A l’époque, j’écrivais de temps en temps des articles pour le journal de l’établissement, mais aussi pour Les Nouvelles du Moungo, un mensuel édité par la préfecture de mon département d’origine, à Nkongsamba.

Encore déstabilisé par le meurtre en septembre 1959 de mon père, un militant du maquis indépendantiste de l’Union des Populations du Cameroun(UPC), banni par la France, et celui un an plus tôt du leader du maquis, Ruben Um Nyobè, je vais voir M. l’Abbé Albert Ndongmo qui venait de créer, en mars 1960, un mensuel nommé L’Essor des Jeunes. C’est ici que ma vocation prend véritablement son essor.

Je nourris la ferme conviction que la presse a contribuée à la démocratisation en cours en Afrique, bien plus que les acteurs politiques, du pouvoir et de l’opposition. Quand l’Abbé Ndongmo confiait la grosse responsabilité de L’Essor des Jeunes à un jeune comme moi (22 ans), nous opérions dans le contexte oppressant d’un monolithisme de plomb, où la pensée unique imposait une censure de fer et réduisait la pauvre presse existante aux reportages sur les faits divers, le sport et les cérémonies religieuses et folkloriques.

LA PRESSE A CONTRECARRE LES MAUVAISES PRATIQUES ÉLECTORALES INSTALLÉES

Heureusement, L’Essor des Jeunes pense, selon une célèbre formule de son charismatique fondateur, que « l’Eglise ne peut conduire l’Homme au ciel comme si la terre n’existait pas ». Nous osons ainsi des commentaires qui, pour un oui ou pour un non, nous valent des visites de policiers et des saisies.

Cela ira jusqu’à mon arrestation et à ma détention sans jugement, de septembre 1970 à mai 1975, à l’occasion de l’Affaire Ndongmo/Ouandié, où l’Abbé devenu Évêque est jugé et condamné à mort, puis à perpétuité, pour « complot contre la sécurité de l’Etat » et pour « association avec la rébellion » dirigée par Ernest Ouandié.

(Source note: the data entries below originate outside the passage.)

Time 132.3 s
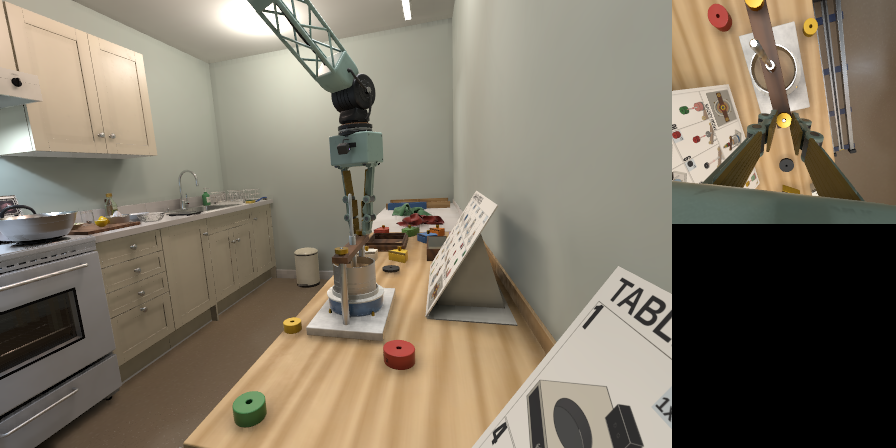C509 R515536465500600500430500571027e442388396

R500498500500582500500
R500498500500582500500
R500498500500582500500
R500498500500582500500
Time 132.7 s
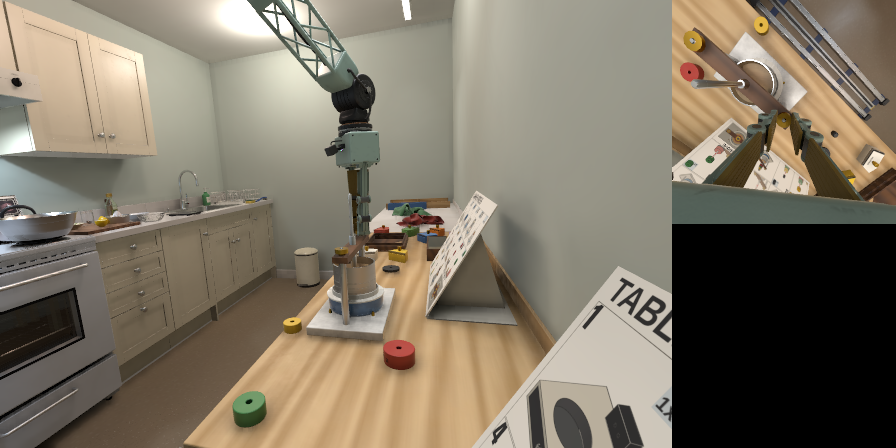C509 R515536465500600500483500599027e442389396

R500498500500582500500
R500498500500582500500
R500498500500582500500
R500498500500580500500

A ma sortie de prison, je m’éloigne du pays vers la Cote d’Ivoire, ou, malgré l’existence du parti unique et la vénération du « Vieux » Houphouët-Boigny, l’atmosphère est bien plus respirable dans la presse. Quand je rentre à Cameron Tribune, quotidien gouvernemental, en 1984, le journal est éditorialement voué au régime de Paul Biya, le 2ème président. Même la libéralisation politique initiée en 1990 n’y change rien.

Heureusement, le paysage médiatique s’élargit considérablement, et les « feuilles de chou » au contenu très critique, abusivement taxées de « journaux d’opposition » par les bien-pensants, fleurissent et damnent le pion, auprès du public, à la presse encensoir. D

La concurrence rude entre les médias publics et les médias indépendants, installe les journalistes en deux camps retranchés. Mais l’hostilité et le mépris des uns vis-à-vis des autres se réduiront grâce à l’action de l’Union des Journalistes du Cameroun (UJC) créée par tous les professionnels en 1996.

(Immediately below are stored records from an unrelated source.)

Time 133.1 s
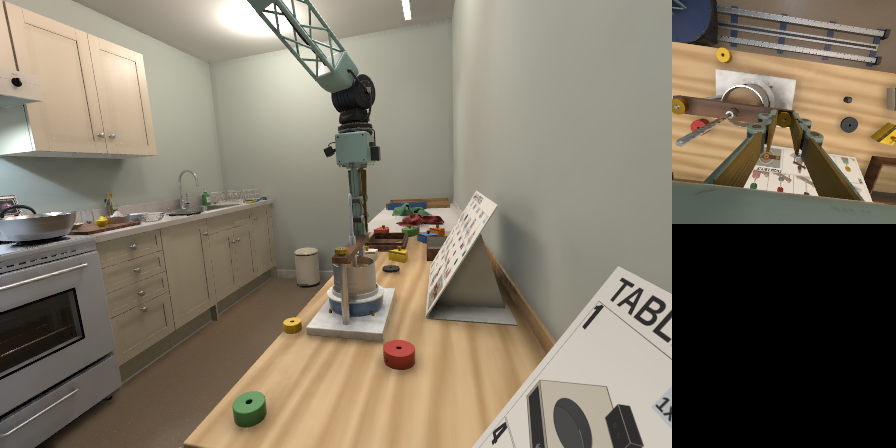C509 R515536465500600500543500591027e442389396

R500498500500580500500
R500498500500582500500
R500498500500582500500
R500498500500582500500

Un débat récurrent oppose, en Afrique francophone et au Cameroun en particulier, les tenants de l’opinion selon laquelle on ne peut pas être un bon journaliste sans avoir fait des études dans une école de journalisme, et ceux qui, comme moi, pensent que tout dépend du talent, qu’on a ou qu’on n’a pas.

Ma petite expérience témoigne en faveur de cette dernière thèse. Avant mes études de journalisme, j’ai commencé la profession sur le tas, en compagnie d’un confrère qui n’a pas terminé son secondaire et qui, cinquante ans après, compte parmi les meilleurs journalistes professionnels du Cameroun.

Alors que des diplômés en communication (licence, doctorat, etc.) ne brillent pas particulièrement par leurs performances dans le domaine. C’est au pied du mur qu’on reconnait le maçon; c’est en forgeant qu’on devient forgeron… C’est connu !

Les nouvelles technologies de l’information et de la communication et la hardiesse des hommes de plume ont fait reculer la censure, même si celle-ci adopte souvent des formes insidieuses (intimidations, fragilisation économique, etc.).

C’est vrai pour le Cameroun, où la contestation médiatique a largement devancé et boosté les revendications démocratiques et les timides avancées observées. C’est vrai pour le Sénégal, où, de toute évidence, la presse a contrecarré les mauvaises pratiques électorales installées, et a poussé à l’alternance. Et les exemples ne manquent pas ailleurs ».